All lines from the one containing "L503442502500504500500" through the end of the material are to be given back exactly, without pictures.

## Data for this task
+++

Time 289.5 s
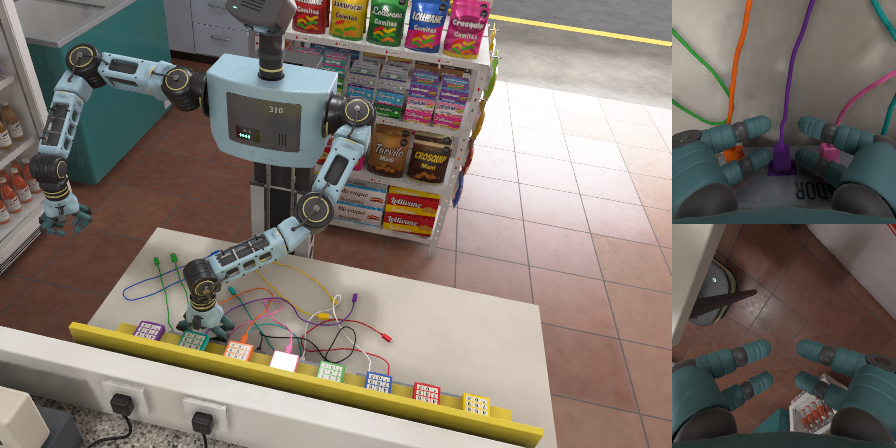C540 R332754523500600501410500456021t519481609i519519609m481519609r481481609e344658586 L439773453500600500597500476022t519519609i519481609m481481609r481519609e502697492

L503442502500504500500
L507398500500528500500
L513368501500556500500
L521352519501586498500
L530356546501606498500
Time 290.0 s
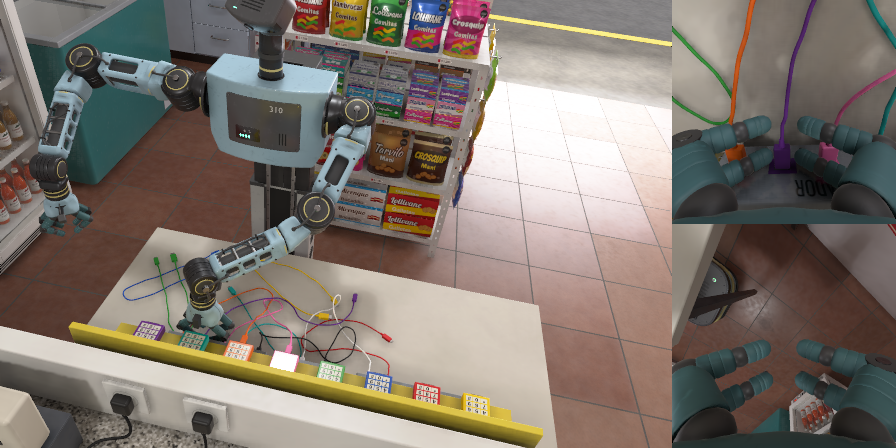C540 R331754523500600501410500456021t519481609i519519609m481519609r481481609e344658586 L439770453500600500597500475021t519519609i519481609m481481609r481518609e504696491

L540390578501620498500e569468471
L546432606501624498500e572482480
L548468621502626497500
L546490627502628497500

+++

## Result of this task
L503442502500504500500
L507398500500528500500
L513368501500556500500
L521352519501586498500
L530356546501606498500
Time 290.0 s
C540 R331754523500600501410500456021t519481609i519519609m481519609r481481609e344658586 L439770453500600500597500475021t519519609i519481609m481481609r481518609e504696491

L540390578501620498500e569468471
L546432606501624498500e572482480
L548468621502626497500
L546490627502628497500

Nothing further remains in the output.